If you’ve watched any of the major BJJ events over the last couple years, there’s an American who’s name you’ve probably been hearing more and more:  Josh “Hingertine” Hinger.  His most recent accomplishments include winning the IBJJF adult black belt nogi world title in his weight division, which makes him one of just a handful of Americans to pull it off, fighting in ACB, and getting quadruple gold at the Chicago Open for 2 years running.  He’s a gi and nogi Gracie Worlds submission-only champion and has won more medals than the average person can fit on their wall.  What makes him most exciting is that the majority of his wins come by way of submission. He actually won via Go-Go-Plata in his last two tournaments! He’s also a writer and pretty damned smart.  If you read any of his articles on FloGrappling, you’ll quickly notice that he doesn’t care about points or looking good.  It’s just kill or be killed.
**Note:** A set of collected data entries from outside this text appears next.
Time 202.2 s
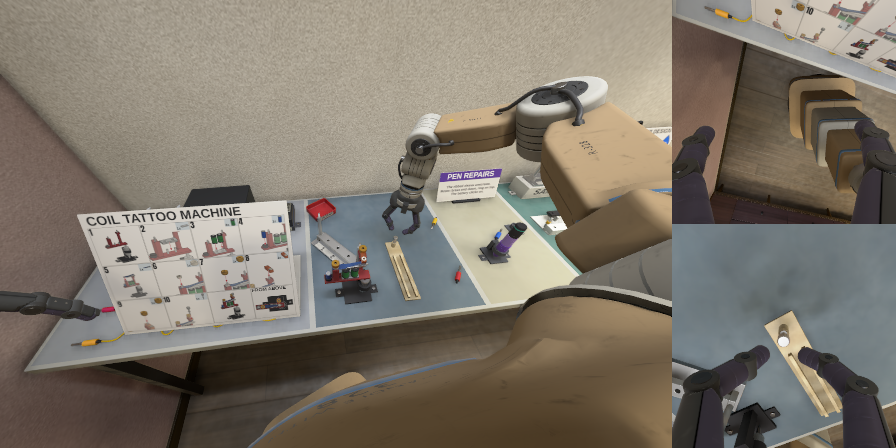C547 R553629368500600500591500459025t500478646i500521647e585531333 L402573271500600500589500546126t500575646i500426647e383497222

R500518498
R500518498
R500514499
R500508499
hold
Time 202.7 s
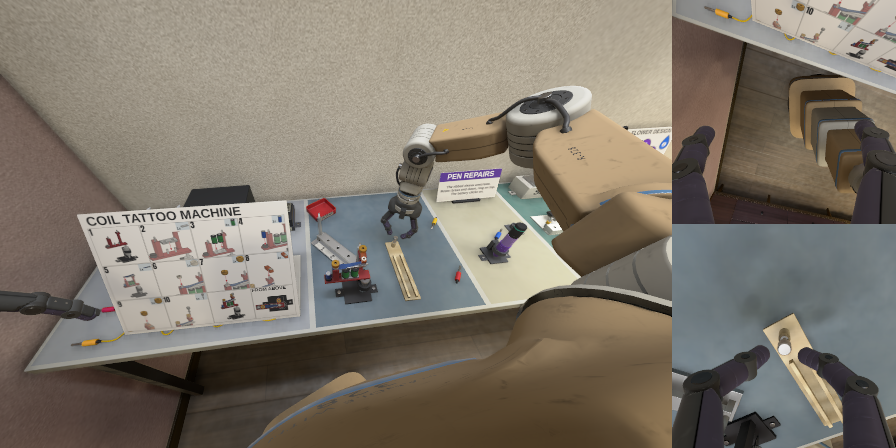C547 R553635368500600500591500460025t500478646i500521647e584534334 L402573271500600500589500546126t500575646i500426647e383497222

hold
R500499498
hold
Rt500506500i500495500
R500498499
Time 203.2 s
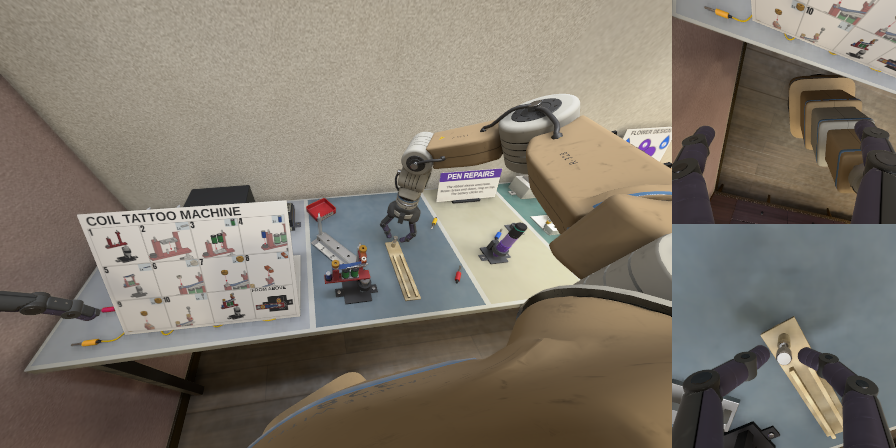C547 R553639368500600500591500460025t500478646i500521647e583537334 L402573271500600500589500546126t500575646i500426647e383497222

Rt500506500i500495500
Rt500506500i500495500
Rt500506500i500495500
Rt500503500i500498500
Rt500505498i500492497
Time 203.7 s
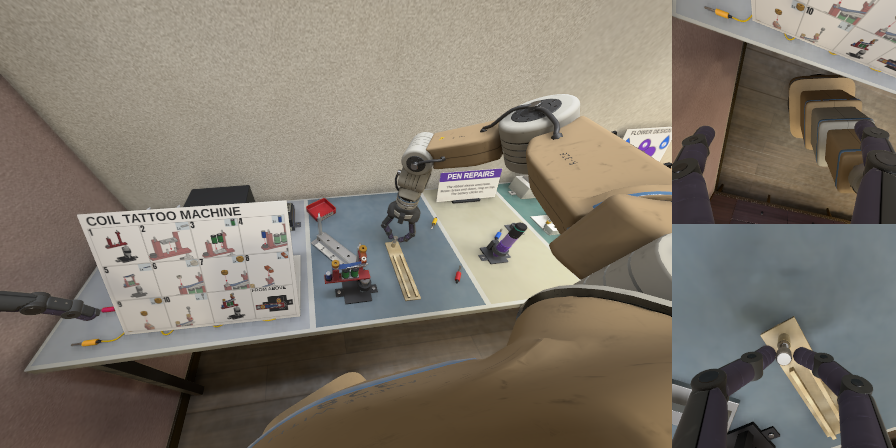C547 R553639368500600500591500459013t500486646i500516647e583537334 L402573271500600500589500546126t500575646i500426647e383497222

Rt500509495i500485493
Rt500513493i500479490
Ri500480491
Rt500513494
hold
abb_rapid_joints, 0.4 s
I don’t remember the first time I met Hinger.  As long as I’ve been doing jiu jitsu, I’ve heard his name mentioned when I went back to Indiana to visit family.  He regularly trained with 2 of my long time friends: Tim Sledd and James Clingerman.  In fact, I thought he was a fellow Hoosier.  When I sat down to chat with him about his jiu jitsu journey I found out that I’m the worst friend ever.  Not only did I have no clue about most of his background, I found out he wasn’t even from Indiana!  His story is sure to inspire you as much as his electric live-by-the-sword, die-by-the-sword fighting style.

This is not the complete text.